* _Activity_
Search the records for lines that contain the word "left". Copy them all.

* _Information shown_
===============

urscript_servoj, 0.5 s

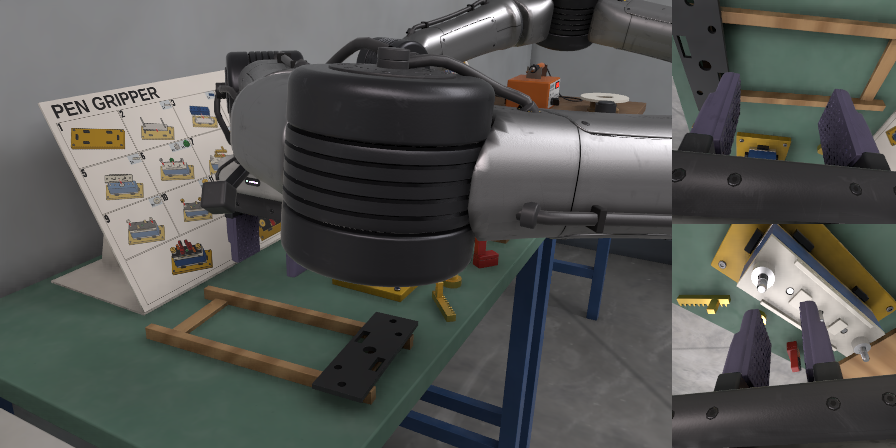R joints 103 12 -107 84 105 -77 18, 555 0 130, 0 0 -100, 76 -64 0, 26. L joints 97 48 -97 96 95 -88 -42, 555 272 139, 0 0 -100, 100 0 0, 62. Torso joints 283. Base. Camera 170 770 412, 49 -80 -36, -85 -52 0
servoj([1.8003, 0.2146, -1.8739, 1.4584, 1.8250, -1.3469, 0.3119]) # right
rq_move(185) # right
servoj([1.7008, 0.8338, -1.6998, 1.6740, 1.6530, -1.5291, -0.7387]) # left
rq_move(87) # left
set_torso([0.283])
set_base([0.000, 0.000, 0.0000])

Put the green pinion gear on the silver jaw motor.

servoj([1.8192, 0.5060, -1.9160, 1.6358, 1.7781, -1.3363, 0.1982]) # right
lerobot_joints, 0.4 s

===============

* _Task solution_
servoj([1.7008, 0.8338, -1.6998, 1.6740, 1.6530, -1.5291, -0.7387]) # left
rq_move(87) # left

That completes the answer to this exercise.